Chapter 3: Calm Communication Patterns

  • Technology is most likely to be uncalm in the way it announces itself. So choose communication patterns that “calm down” an otherwise overly demanding interaction or interface
  • Status indicators and contextual notifications are often implemented as visual alerts or default tones without really thinking about how they could affect people in context
  • Status Indicators can be visual, auditory or haptic:
  • Status lights are a calm way of conveying a piece of information.
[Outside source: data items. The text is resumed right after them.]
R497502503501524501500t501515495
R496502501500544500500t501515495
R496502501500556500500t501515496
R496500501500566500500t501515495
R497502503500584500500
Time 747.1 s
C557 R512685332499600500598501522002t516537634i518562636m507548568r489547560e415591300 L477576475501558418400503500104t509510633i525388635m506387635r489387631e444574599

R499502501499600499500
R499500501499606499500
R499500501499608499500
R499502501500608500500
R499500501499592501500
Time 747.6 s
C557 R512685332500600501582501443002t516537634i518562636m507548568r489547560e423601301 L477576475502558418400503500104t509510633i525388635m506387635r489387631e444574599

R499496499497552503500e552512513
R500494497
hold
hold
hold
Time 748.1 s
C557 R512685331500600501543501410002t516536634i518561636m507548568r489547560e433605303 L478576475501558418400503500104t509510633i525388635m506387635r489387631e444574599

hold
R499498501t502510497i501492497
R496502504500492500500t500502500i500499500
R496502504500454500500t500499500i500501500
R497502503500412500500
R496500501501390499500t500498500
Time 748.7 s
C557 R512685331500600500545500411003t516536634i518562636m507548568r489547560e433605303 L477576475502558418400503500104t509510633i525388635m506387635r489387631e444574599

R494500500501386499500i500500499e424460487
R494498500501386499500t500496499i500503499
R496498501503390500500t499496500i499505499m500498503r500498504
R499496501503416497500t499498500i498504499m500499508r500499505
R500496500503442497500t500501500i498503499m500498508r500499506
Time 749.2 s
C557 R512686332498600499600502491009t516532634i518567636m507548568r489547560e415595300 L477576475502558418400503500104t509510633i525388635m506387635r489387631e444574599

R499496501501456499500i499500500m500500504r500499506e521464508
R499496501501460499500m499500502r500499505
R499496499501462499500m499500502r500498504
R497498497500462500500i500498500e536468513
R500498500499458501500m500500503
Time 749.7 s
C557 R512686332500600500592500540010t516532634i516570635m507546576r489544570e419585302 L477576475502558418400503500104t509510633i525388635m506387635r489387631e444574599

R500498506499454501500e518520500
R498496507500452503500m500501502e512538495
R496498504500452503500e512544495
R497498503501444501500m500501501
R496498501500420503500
Users only need to check a system when the light changes colour unexpectedly
  • Great for low-importance, persistent information
  • They carry more information with less distraction than any other status indicator
  • Use of multiple colours and varying levels of brightness can help provide more information
  • Go further and you could turn a status light into a shape or icon, or associate text with it, and you have a powerful visual indicator with relatively little attention load
  • Great examples:
    • Heat light on a stove (can signal still hot even when off)
    • Server status light (rope lights above the engineering team)
    • Light-based tap can change colour based on temperature (red when hot)
    • A toothbrush that lights up if you haven’t brushed your teeth
  • Red feels anxious, blue is a more gentle reminder.
  • Status Tones: Sound matters
  • A sound can put you at ease or on edge
  • A calm welcoming sound can change everything about an experience, and can relieve tension in frustrated users
  • Status tones can serve as a unique identifier with relatively little cognitive demand
  • Technology can communicate information, in a way that requires less attention and distraction than the spoken word
  • Status tones often accompany visual indicators or status lights. The tone alerts the user to a status change and the status light remains on as a persistent indicator.
  • Examples:
    • Apple computer startup tone → calming transition (was snuck in by the designer)
    • Help button on a plane → triggers a tone, switches on a light, steward turns off
    • Washer or dryer melodies → need to be loud to attract attention across the house
    • Insulin pumps → can beep when the user needs medication, but in a relatively quiet way that its wearer can deal with
    • Roomba vacuum cleaner → chirps happily when a task is finished. When it gets stuck or needs cleaning, it emits a distinct somber tone. Orange and green status lights serve as secondary displays to confirm the situation, so if you missed the tone, you can still access the information in a different, low-impact way.
  • Calm Technology requires that we pass the least amount of information necessary to get the point across to the user, in order to respect their limited attention.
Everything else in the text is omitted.